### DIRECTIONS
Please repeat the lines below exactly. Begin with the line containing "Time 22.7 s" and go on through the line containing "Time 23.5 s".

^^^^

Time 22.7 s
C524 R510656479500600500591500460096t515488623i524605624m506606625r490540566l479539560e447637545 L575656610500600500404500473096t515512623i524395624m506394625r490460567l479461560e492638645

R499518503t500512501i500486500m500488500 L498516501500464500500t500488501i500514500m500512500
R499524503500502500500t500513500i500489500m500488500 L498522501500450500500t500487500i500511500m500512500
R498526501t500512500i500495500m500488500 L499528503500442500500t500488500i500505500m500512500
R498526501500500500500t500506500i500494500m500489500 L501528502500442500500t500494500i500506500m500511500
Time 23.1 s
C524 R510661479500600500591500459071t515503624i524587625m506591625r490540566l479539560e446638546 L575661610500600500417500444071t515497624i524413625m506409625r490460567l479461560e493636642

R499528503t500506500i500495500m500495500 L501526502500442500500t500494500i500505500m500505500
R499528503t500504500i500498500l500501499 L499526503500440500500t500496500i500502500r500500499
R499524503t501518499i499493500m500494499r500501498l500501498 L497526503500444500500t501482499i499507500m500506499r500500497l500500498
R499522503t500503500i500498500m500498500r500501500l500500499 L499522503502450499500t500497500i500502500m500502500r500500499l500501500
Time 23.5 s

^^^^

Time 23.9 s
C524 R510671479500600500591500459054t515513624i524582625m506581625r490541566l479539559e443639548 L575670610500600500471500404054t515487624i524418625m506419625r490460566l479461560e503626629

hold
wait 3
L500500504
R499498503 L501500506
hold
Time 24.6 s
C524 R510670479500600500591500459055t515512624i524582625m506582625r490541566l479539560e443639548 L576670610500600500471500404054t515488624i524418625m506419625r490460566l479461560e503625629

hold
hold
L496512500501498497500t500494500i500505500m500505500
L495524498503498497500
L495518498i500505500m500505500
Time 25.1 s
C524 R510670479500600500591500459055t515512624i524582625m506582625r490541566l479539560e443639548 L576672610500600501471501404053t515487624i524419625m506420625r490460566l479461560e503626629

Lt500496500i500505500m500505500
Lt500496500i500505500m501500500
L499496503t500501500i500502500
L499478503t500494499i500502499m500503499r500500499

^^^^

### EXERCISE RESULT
Time 22.7 s
C524 R510656479500600500591500460096t515488623i524605624m506606625r490540566l479539560e447637545 L575656610500600500404500473096t515512623i524395624m506394625r490460567l479461560e492638645

R499518503t500512501i500486500m500488500 L498516501500464500500t500488501i500514500m500512500
R499524503500502500500t500513500i500489500m500488500 L498522501500450500500t500487500i500511500m500512500
R498526501t500512500i500495500m500488500 L499528503500442500500t500488500i500505500m500512500
R498526501500500500500t500506500i500494500m500489500 L501528502500442500500t500494500i500506500m500511500
Time 23.1 s
C524 R510661479500600500591500459071t515503624i524587625m506591625r490540566l479539560e446638546 L575661610500600500417500444071t515497624i524413625m506409625r490460567l479461560e493636642

R499528503t500506500i500495500m500495500 L501526502500442500500t500494500i500505500m500505500
R499528503t500504500i500498500l500501499 L499526503500440500500t500496500i500502500r500500499
R499524503t501518499i499493500m500494499r500501498l500501498 L497526503500444500500t501482499i499507500m500506499r500500497l500500498
R499522503t500503500i500498500m500498500r500501500l500500499 L499522503502450499500t500497500i500502500m500502500r500500499l500501500
Time 23.5 s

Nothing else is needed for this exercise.